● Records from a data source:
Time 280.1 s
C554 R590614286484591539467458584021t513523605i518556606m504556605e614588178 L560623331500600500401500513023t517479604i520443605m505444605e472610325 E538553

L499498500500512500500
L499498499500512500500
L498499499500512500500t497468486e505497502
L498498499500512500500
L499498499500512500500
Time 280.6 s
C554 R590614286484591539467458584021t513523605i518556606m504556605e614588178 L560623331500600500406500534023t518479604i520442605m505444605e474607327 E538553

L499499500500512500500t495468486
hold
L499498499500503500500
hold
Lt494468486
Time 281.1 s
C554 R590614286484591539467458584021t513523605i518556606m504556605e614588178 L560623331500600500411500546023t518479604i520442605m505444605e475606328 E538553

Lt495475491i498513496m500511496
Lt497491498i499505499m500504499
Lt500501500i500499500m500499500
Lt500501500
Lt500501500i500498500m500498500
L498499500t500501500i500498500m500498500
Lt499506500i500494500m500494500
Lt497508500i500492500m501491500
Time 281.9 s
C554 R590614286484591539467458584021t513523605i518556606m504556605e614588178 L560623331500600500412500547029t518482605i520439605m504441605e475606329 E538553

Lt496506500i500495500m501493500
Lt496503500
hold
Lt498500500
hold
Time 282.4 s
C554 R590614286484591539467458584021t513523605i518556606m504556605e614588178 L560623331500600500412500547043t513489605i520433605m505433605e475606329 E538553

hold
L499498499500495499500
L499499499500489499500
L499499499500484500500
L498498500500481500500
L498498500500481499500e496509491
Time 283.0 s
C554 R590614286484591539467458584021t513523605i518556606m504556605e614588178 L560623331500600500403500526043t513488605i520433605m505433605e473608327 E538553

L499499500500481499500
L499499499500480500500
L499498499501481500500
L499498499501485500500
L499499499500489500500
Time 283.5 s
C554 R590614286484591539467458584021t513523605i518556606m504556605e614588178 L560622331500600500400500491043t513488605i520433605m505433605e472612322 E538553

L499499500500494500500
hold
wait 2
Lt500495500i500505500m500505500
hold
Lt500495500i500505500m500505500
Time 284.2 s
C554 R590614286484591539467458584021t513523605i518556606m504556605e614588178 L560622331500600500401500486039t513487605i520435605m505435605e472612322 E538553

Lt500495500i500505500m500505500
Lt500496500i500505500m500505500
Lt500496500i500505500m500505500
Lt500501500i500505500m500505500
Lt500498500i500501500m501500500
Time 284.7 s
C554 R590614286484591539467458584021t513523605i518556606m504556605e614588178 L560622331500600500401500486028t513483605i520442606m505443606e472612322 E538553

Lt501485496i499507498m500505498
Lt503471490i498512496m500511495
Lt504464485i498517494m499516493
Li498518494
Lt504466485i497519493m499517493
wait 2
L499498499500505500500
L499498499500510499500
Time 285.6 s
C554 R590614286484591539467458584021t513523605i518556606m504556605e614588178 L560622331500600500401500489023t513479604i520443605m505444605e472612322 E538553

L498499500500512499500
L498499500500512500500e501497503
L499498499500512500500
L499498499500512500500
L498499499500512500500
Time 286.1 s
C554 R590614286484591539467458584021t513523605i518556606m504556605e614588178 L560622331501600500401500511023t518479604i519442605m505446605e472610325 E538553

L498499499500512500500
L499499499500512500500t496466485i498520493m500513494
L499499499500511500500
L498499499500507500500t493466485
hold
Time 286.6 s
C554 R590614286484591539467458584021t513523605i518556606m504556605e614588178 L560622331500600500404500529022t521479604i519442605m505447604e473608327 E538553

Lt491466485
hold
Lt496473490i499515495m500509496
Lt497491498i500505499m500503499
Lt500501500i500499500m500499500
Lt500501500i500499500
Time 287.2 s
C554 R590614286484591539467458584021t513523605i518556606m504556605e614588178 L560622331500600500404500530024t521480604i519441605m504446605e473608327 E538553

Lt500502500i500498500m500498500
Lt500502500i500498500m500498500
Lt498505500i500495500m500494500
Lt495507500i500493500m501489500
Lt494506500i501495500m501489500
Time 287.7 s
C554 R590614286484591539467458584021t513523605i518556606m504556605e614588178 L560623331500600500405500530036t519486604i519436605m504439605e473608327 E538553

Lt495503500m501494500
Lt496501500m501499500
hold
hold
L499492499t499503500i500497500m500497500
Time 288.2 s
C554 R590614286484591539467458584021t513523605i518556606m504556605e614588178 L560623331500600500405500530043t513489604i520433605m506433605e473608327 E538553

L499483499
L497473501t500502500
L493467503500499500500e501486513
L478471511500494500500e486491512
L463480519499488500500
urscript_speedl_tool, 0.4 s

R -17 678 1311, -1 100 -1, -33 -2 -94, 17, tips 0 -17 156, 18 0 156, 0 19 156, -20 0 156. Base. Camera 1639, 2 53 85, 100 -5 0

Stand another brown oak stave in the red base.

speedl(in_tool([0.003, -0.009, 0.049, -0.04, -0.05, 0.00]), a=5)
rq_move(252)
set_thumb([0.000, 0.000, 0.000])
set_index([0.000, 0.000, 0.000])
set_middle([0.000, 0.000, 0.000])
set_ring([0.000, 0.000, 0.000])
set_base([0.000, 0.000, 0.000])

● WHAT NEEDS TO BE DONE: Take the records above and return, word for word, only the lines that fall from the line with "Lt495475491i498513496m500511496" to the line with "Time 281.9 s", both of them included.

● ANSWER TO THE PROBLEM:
Lt495475491i498513496m500511496
Lt497491498i499505499m500504499
Lt500501500i500499500m500499500
Lt500501500
Lt500501500i500498500m500498500
L498499500t500501500i500498500m500498500
Lt499506500i500494500m500494500
Lt497508500i500492500m501491500
Time 281.9 s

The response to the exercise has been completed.